Applying all the rhetoric he can muster, Abraham persuades the Lord to spare Lot and his family, but not the city. So on the eve of destruction, the Lord dispatches two angels to get them out while the getting's good. But the angels attach a few strings to the rescue: "Escape for thy life," one says; "look not behind thee, neither stay thou in all the plain; escape to the mountain, lest thou be consumed" (Genesis 19: 17).
So you can't say they weren't warned. On schedule, Yahweh rains down his famous "fire and brimstone" -- a phrase dating in English to a rendering of this passage circa 1300. But, if just to prove that warnings can backfire, Lot's wife lets curiosity get the better of her: looking back on the horrible destruction, she is instantly turned to a pillar of salt. And that's the last we hear of her.
Why salt? you ask. Why not look back? you might reasonably inquire. What the heck is "brimstone"? you've always wondered. Let's try answering these in reverse order.
"Brimstone," simply put, used to be the common name for sulphur, but its meaning was refined under biblical influence (the influence more of Revelation 19: 20, which speaks of a hellish "lake of fire burning with brimstone," than of this passage). The word is employed today almost exclusively in allusions to God's fiery wrath, especially when channeled by righteous mouthpieces. ("Fire and brimstone," by the way, is most likely a poetic way of saying "sulphurous fire," the translation given by The Anchor Bible.)
Why not look back? Well, why not eat of the tree of knowledge? Because God commands it. Furthermore, it seems that viewing the cities' destruction would be more than man or woman could bear -- turning to stone being perhaps a concrete metaphor for terror. (Compare the Greek myth of the Gorgons, and think of common metaphors like "scared stiff" and "petrified.") In short, as E. A. Speiser puts it, "God's mysterious workings must not be looked at by man."

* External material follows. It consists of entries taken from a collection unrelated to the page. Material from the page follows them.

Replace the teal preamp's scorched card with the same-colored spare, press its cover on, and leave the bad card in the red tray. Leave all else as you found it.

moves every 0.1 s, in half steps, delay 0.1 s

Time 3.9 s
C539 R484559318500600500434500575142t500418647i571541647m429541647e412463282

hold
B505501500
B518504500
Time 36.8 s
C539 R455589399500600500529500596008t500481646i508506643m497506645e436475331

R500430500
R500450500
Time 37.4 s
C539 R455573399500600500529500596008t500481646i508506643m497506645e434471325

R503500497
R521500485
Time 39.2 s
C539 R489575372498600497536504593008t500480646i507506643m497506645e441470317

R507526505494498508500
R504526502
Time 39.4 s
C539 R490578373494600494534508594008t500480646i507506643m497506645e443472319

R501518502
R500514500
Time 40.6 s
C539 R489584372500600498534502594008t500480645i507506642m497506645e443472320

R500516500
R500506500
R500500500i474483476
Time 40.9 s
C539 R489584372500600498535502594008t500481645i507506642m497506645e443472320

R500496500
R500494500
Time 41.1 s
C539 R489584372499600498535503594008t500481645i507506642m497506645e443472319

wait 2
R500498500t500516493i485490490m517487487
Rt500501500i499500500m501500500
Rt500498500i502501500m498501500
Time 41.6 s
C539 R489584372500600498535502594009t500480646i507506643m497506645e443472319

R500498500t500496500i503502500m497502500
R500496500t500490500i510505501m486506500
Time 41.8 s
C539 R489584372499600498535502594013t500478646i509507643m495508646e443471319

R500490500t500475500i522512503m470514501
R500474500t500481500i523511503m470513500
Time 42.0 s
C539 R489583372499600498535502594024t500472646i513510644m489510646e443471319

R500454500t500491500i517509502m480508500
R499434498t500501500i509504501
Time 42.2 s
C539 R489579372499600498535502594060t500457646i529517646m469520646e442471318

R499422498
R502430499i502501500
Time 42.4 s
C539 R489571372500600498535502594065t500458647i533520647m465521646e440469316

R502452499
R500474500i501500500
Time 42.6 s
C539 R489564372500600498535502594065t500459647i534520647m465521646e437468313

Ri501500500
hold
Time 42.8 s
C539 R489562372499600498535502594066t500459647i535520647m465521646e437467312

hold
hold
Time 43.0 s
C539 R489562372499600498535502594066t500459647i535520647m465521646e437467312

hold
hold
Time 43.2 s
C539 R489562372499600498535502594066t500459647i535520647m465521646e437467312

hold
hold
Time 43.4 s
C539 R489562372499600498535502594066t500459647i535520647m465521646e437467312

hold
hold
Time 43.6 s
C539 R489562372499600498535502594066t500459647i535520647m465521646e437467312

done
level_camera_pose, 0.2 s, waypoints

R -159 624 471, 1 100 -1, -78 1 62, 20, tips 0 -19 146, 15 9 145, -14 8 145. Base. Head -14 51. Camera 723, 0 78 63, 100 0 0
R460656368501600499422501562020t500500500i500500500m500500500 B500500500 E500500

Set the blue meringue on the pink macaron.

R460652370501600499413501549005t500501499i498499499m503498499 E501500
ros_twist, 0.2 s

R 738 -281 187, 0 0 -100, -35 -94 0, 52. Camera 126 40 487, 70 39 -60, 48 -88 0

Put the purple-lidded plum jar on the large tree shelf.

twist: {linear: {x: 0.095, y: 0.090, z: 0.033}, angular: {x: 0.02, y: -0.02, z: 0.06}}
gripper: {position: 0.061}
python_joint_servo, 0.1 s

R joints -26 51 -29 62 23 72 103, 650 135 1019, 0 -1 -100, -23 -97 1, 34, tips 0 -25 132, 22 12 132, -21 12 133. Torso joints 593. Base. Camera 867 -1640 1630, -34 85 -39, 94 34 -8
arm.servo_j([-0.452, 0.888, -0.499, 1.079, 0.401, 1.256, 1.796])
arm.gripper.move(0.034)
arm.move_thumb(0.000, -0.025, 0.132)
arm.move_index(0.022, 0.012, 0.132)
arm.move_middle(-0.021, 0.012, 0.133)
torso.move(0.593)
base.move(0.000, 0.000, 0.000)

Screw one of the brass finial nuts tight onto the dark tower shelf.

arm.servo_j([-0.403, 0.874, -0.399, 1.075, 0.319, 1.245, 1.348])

Why a pillar of salt? Because mineral pillars abounded in the region around Sodom and Gomorrah, and (as we shall see in "The Salt of the Earth") salt was to the Jews a most notable mineral. In other words, J describes the origins of these strange pillars with a folktale related to other ancient myths in which various individuals turn to pillars of salt when they see a god.
Perhaps then we can assess that in fact she saw God and it was too much for her physical body to take. Thus she was incinerated but turned into a pillar of salt as a testimony to the "justice" of God. So another thought, who in turn looked back at her and saw her turn into a pillar of salt? What are your thoughts on this one?